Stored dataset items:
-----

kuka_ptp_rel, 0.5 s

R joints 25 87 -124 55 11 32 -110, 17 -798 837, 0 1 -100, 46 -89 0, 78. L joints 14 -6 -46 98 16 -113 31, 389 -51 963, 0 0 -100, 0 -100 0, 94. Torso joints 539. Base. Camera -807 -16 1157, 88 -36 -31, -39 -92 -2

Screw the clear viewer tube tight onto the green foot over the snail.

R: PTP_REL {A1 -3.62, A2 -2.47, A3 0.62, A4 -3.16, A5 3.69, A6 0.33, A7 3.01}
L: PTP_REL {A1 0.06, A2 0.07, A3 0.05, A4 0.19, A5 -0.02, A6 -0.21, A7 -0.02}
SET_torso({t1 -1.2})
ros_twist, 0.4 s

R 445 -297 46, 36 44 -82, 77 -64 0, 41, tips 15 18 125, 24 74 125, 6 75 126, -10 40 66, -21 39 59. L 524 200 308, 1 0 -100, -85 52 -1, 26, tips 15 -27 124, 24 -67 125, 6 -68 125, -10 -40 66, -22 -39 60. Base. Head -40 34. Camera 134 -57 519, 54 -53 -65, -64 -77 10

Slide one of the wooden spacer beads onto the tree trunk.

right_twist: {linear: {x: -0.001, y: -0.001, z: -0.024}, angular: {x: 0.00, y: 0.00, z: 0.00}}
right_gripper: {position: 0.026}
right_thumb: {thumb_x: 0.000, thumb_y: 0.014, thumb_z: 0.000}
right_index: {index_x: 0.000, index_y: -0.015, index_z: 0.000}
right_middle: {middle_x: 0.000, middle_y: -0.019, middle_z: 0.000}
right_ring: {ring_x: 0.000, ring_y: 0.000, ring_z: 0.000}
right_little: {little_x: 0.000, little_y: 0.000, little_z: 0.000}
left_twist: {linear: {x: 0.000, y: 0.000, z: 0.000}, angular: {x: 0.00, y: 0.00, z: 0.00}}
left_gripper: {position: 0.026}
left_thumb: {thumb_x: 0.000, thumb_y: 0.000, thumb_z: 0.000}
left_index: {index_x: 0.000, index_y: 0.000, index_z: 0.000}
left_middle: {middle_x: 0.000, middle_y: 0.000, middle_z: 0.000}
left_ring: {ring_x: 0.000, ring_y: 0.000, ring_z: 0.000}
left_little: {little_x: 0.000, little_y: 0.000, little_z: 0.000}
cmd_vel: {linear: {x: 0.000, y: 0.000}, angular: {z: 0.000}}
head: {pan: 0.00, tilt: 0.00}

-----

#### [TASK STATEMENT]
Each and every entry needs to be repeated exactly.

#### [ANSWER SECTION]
kuka_ptp_rel, 0.5 s

R joints 25 87 -124 55 11 32 -110, 17 -798 837, 0 1 -100, 46 -89 0, 78. L joints 14 -6 -46 98 16 -113 31, 389 -51 963, 0 0 -100, 0 -100 0, 94. Torso joints 539. Base. Camera -807 -16 1157, 88 -36 -31, -39 -92 -2

Screw the clear viewer tube tight onto the green foot over the snail.

R: PTP_REL {A1 -3.62, A2 -2.47, A3 0.62, A4 -3.16, A5 3.69, A6 0.33, A7 3.01}
L: PTP_REL {A1 0.06, A2 0.07, A3 0.05, A4 0.19, A5 -0.02, A6 -0.21, A7 -0.02}
SET_torso({t1 -1.2})
ros_twist, 0.4 s

R 445 -297 46, 36 44 -82, 77 -64 0, 41, tips 15 18 125, 24 74 125, 6 75 126, -10 40 66, -21 39 59. L 524 200 308, 1 0 -100, -85 52 -1, 26, tips 15 -27 124, 24 -67 125, 6 -68 125, -10 -40 66, -22 -39 60. Base. Head -40 34. Camera 134 -57 519, 54 -53 -65, -64 -77 10

Slide one of the wooden spacer beads onto the tree trunk.

right_twist: {linear: {x: -0.001, y: -0.001, z: -0.024}, angular: {x: 0.00, y: 0.00, z: 0.00}}
right_gripper: {position: 0.026}
right_thumb: {thumb_x: 0.000, thumb_y: 0.014, thumb_z: 0.000}
right_index: {index_x: 0.000, index_y: -0.015, index_z: 0.000}
right_middle: {middle_x: 0.000, middle_y: -0.019, middle_z: 0.000}
right_ring: {ring_x: 0.000, ring_y: 0.000, ring_z: 0.000}
right_little: {little_x: 0.000, little_y: 0.000, little_z: 0.000}
left_twist: {linear: {x: 0.000, y: 0.000, z: 0.000}, angular: {x: 0.00, y: 0.00, z: 0.00}}
left_gripper: {position: 0.026}
left_thumb: {thumb_x: 0.000, thumb_y: 0.000, thumb_z: 0.000}
left_index: {index_x: 0.000, index_y: 0.000, index_z: 0.000}
left_middle: {middle_x: 0.000, middle_y: 0.000, middle_z: 0.000}
left_ring: {ring_x: 0.000, ring_y: 0.000, ring_z: 0.000}
left_little: {little_x: 0.000, little_y: 0.000, little_z: 0.000}
cmd_vel: {linear: {x: 0.000, y: 0.000}, angular: {z: 0.000}}
head: {pan: 0.00, tilt: 0.00}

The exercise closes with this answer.